In looking back, I didn’t need 10 bridesmaids or party favors or a DJ. I wouldn’t have remembered any of that in a year anyway. I had my best friend standing with me and all the people we loved the most there. I don’t think we missed a single thing.

We had a very inexpensive wedding for about 25 people, and it cost us around $3000. Every little thing you buy for a wedding adds up - candles for the tables, napkins, shoes, earrings, wine, tablecloths, wedding cake, venue rental fee, fee for the officiant, dresses and tuxes, food - everything.

Some people want to party with their relatives and friends. I don’t see the problem in having a party for a big occassion. People have birthday parties all the time. I had a party after my wedding because I wanted a party. Most people want parties. Some people want big parties, other people want affordable parties, some people don’t want parties.

You can blame the party mindset on social conditioning, sure, I guess that’s what it is at the core, but it’s so boorish to look at someone having fun at a party and say, “Well you know you didn’t HAVE to spend all this money. You know this is just society influencing you to celebrate life events right? You could’ve done this for a mere $50 license fee if society didn’t push you around so much!”

A person can both

  1. Want to party
  2. Do it affordably for a lot of people

and even

  1. Party stylishly

Without the secret cause being

  1. Didn’t really want to party but society forced them to via peer pressure

We saved quite a bit by going with a non-traditional venue, a coffee house. We paid for the location, staff, beer and corkage for the champagne toast. We used other caterers to deliver various food items, provided our own tunes via iPod, and had photographically inclined friends give us their services for the evening.

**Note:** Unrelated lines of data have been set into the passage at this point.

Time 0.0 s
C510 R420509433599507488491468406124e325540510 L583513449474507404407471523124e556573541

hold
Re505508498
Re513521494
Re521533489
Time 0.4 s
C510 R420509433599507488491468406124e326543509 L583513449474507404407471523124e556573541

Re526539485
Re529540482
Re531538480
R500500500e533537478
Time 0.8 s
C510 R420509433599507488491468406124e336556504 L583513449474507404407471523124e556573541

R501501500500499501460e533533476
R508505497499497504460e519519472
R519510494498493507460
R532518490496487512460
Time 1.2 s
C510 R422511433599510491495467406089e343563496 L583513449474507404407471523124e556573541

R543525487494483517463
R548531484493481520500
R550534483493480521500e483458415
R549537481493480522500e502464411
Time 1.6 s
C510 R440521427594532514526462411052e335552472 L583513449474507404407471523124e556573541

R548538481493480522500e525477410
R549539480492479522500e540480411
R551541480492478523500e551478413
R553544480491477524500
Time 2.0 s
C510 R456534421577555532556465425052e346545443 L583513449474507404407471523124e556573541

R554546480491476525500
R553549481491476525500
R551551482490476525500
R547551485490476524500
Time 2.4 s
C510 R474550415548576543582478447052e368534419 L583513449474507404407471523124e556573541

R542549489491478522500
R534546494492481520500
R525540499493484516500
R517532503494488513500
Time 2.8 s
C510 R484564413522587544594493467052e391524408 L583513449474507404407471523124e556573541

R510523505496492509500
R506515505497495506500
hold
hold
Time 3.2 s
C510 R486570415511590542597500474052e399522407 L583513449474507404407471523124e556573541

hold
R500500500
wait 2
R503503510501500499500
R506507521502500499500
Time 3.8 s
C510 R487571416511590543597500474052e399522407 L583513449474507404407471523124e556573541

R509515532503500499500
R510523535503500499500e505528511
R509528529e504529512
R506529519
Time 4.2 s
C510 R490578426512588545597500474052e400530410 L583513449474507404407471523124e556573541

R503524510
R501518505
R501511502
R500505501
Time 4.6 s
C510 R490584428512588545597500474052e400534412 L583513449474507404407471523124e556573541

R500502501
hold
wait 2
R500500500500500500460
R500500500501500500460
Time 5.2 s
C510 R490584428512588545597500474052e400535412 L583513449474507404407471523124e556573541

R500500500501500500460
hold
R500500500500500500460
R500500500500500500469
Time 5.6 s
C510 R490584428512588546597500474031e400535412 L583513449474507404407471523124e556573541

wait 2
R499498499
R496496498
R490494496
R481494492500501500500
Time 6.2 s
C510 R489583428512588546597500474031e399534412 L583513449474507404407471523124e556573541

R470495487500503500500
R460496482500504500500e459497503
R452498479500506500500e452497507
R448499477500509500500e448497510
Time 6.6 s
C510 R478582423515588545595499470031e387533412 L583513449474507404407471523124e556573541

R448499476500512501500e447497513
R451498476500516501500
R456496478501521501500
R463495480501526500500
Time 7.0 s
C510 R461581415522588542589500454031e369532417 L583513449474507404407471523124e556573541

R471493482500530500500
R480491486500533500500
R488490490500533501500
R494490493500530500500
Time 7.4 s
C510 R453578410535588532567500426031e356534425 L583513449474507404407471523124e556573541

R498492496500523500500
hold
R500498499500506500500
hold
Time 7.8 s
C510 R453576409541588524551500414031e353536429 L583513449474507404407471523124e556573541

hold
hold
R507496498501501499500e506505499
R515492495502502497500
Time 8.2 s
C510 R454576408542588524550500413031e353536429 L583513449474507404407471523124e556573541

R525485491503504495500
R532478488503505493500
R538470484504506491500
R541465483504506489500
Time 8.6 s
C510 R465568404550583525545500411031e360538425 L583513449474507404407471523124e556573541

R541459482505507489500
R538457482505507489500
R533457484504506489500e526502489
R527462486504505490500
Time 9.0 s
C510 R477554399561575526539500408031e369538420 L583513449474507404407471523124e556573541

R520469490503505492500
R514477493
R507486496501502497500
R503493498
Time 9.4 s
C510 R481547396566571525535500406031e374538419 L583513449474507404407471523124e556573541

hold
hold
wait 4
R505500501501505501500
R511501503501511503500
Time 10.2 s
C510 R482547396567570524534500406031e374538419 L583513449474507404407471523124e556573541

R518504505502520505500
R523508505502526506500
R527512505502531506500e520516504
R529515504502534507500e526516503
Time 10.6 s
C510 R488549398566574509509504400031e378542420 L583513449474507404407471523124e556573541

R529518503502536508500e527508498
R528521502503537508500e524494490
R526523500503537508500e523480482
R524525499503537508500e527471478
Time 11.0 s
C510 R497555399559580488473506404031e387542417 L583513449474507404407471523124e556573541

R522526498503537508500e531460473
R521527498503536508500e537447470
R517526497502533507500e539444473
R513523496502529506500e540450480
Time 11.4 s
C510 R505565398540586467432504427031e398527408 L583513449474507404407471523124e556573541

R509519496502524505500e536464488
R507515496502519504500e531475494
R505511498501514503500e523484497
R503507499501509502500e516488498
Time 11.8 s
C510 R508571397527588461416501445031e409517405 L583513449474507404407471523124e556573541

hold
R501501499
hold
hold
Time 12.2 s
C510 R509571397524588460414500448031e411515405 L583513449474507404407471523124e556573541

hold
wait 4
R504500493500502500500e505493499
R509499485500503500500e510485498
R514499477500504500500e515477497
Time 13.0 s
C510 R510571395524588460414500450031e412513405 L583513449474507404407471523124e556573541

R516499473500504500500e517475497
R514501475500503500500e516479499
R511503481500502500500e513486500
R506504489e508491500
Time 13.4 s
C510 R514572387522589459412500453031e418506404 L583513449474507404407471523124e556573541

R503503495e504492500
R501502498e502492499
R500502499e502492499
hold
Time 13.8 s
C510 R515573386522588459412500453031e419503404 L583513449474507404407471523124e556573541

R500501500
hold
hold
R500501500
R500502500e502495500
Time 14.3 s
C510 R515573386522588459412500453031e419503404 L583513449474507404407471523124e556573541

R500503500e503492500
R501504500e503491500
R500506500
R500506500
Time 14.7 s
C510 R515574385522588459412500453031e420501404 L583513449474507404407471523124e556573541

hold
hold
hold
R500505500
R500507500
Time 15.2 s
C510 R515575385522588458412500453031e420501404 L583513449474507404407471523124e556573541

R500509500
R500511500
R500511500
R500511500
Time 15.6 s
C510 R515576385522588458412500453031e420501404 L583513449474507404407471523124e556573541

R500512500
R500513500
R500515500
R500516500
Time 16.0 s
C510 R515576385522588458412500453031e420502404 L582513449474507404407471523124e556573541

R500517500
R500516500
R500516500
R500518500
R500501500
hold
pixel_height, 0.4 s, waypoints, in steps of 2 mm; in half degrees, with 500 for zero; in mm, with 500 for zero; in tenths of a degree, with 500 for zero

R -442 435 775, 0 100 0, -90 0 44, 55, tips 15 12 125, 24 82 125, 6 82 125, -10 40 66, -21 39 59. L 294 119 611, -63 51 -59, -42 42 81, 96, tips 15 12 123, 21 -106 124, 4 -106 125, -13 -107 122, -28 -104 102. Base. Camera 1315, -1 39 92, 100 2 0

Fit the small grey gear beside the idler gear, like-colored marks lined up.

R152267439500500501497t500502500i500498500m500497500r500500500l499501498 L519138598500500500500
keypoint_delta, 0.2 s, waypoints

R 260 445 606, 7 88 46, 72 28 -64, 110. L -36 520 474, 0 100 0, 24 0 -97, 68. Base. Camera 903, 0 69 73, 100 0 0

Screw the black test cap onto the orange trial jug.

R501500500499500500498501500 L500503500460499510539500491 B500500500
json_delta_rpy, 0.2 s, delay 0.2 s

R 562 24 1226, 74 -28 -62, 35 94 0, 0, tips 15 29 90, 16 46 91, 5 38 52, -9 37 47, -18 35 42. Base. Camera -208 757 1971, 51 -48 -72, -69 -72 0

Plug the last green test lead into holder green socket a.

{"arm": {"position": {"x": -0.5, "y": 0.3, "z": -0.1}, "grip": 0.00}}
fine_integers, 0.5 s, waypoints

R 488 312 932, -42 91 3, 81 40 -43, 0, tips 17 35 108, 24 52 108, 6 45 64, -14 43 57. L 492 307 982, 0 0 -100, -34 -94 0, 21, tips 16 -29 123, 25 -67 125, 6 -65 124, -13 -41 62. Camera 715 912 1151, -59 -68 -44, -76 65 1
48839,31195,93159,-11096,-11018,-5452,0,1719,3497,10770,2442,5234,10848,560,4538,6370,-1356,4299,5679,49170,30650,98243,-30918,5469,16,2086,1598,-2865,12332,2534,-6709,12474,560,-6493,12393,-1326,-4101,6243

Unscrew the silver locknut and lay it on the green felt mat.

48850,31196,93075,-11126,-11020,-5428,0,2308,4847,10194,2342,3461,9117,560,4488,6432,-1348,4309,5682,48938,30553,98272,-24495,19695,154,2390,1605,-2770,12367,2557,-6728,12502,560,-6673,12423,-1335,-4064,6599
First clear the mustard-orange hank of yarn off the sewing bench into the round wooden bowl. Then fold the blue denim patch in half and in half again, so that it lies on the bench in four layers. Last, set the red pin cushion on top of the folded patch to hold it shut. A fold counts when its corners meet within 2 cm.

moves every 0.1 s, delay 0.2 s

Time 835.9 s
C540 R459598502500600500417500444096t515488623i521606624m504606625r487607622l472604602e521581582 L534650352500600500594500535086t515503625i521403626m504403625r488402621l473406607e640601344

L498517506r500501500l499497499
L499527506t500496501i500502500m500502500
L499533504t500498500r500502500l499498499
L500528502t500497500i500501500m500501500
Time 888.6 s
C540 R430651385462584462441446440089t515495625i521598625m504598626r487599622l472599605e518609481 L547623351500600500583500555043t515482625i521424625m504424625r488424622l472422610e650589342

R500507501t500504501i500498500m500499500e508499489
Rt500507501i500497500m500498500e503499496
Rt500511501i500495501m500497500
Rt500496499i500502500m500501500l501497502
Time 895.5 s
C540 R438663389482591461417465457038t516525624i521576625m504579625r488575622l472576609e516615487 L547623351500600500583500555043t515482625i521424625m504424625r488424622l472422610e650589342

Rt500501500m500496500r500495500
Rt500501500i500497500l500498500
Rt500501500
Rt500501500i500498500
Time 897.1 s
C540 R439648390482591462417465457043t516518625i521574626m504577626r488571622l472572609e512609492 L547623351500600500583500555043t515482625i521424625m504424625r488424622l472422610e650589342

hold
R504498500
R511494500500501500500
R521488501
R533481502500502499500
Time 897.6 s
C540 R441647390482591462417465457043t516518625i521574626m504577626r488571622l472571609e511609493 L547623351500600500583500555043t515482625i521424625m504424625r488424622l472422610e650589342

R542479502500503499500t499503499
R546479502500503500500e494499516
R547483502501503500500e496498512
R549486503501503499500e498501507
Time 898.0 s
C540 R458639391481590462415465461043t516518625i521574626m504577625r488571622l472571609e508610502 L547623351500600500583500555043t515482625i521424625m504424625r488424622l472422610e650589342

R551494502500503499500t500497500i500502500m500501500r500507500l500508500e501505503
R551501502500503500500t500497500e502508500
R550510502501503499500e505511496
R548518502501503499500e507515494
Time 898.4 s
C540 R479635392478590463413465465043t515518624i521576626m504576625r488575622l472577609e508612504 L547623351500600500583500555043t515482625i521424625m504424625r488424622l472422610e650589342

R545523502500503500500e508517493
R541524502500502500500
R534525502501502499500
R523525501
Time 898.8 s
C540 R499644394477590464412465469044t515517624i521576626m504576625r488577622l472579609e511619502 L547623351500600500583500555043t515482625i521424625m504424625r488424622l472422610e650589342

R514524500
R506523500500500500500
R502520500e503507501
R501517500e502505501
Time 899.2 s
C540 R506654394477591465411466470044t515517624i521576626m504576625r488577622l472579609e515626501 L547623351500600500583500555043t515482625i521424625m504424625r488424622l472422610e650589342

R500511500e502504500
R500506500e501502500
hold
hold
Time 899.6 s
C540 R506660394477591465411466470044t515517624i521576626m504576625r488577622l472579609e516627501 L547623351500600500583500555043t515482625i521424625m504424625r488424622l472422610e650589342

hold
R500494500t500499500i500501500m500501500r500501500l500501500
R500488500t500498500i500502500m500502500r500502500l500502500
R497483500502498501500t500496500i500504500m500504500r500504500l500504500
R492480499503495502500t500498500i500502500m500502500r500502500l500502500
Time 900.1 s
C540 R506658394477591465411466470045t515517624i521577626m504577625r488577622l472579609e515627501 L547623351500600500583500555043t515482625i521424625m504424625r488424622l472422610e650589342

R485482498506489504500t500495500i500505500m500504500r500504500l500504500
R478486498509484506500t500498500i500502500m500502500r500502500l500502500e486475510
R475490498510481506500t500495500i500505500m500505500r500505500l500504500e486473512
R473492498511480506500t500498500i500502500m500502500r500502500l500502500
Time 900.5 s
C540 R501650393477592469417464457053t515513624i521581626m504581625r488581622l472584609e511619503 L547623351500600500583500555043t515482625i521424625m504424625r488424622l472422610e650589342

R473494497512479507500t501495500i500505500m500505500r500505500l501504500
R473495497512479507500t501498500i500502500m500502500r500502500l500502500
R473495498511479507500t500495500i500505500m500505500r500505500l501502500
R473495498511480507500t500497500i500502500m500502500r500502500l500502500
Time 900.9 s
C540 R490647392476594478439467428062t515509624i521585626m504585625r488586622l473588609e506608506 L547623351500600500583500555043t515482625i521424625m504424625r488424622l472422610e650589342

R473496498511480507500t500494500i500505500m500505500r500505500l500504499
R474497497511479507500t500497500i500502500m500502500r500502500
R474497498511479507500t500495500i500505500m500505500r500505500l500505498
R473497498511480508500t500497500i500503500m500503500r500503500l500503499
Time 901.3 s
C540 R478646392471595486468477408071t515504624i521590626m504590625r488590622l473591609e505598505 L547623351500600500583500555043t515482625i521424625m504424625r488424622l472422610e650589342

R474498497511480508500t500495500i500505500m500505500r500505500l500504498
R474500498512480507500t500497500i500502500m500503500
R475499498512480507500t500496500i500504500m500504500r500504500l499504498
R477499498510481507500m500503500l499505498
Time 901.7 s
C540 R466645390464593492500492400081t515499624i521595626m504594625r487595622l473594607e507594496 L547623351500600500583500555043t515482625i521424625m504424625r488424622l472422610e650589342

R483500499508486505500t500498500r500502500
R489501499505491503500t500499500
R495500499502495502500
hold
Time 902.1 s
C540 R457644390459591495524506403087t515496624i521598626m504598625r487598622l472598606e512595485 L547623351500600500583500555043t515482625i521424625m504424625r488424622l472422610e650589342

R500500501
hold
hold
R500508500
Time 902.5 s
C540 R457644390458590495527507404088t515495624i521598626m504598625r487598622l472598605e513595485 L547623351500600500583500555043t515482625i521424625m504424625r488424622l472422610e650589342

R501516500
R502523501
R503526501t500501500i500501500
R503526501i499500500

The local florist gave us a nice deal on flowers, no $2,000 wedding package there. The local bakery made up a nice, reasonably priced cake. Another friend, a restauranteur, provided the champagne as a gift. We bought champagne flutes from IKEA, which were less expensive than renting and the venue bought them off of us at the end of the event.

We also did a lot of the decorations of things, like favors, and invitations, ourselves. Took friggin’ forever, but they came out very nice.